On the 8th, Sygnum pointed out through its official blog that Solana's revenue structure is too dependent on meme coins, making it difficult to attract the interest of institutional investors.
Sygnum said, “Currently, the overall market sentiment towards Ethereum is not good,” but added, “The medium-term outlook is based not on emotion, but on the traditional financial institutions.”
"The decision will be based on which platform the blockchain will choose," he said. "Ethereum continues to have a strong reputation for security, stability, and sustainability.
"Solana is overly concentrated in the meme coin division, which is a key area of profit stability," he said.

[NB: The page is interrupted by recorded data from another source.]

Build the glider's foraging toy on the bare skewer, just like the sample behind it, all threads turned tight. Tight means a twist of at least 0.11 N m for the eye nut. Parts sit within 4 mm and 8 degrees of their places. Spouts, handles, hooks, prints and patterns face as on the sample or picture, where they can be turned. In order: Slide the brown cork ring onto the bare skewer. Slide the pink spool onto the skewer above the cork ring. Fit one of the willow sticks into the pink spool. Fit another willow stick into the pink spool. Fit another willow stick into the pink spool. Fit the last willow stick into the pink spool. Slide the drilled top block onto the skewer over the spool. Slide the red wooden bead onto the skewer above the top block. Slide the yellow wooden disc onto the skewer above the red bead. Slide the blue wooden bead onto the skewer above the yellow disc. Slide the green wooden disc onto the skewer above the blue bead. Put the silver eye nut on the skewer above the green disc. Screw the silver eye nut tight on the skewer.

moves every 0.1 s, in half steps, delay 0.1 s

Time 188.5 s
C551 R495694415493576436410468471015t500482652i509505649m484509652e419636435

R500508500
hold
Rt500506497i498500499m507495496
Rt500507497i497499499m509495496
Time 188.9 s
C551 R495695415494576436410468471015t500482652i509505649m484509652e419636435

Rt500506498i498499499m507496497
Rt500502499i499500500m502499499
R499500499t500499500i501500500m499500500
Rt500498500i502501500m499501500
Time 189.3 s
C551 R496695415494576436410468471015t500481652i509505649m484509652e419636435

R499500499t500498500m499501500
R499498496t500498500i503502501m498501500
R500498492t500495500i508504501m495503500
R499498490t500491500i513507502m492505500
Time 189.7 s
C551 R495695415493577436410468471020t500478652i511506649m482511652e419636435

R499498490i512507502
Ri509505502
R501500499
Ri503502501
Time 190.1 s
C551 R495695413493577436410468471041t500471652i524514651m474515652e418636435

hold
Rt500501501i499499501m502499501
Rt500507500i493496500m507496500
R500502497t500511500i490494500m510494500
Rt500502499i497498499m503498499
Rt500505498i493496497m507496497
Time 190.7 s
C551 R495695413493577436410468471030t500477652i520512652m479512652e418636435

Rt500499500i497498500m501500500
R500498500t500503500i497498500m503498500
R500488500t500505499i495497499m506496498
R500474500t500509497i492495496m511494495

Based on this, he concluded that the reason why Solana’s valuation is lower than Ethereum’s is that it reflects the market’s assessment of the difference in the composition of revenue streams.
In addition, Solana is ahead of Ethereum in fee revenue share at Layer 1, but “most of the fees are paid to validators, and the value of the Solana token itself is
"It will not lead to a price increase," he added. In fact, Ethereum's total revenue is still 2 to 2.5 times that of Solana.
Sygnum believes that Solana's tokenomics is more flexibly adjustable than Ethereum's.
While acknowledging this, he cited the example of the community rejecting a proposal to reduce the SOL inflation rate last March, saying that "there is not enough will to increase the value of the token."
However, Sygnum believes that Solana is gradually increasing the size of assets locked up in the decentralized finance (DeFi) ecosystem and that it will be able to use tokenization and stablecoins in the future.
He predicted that if it could secure a more stable revenue base like Ethereum, it could catch up with Ethereum.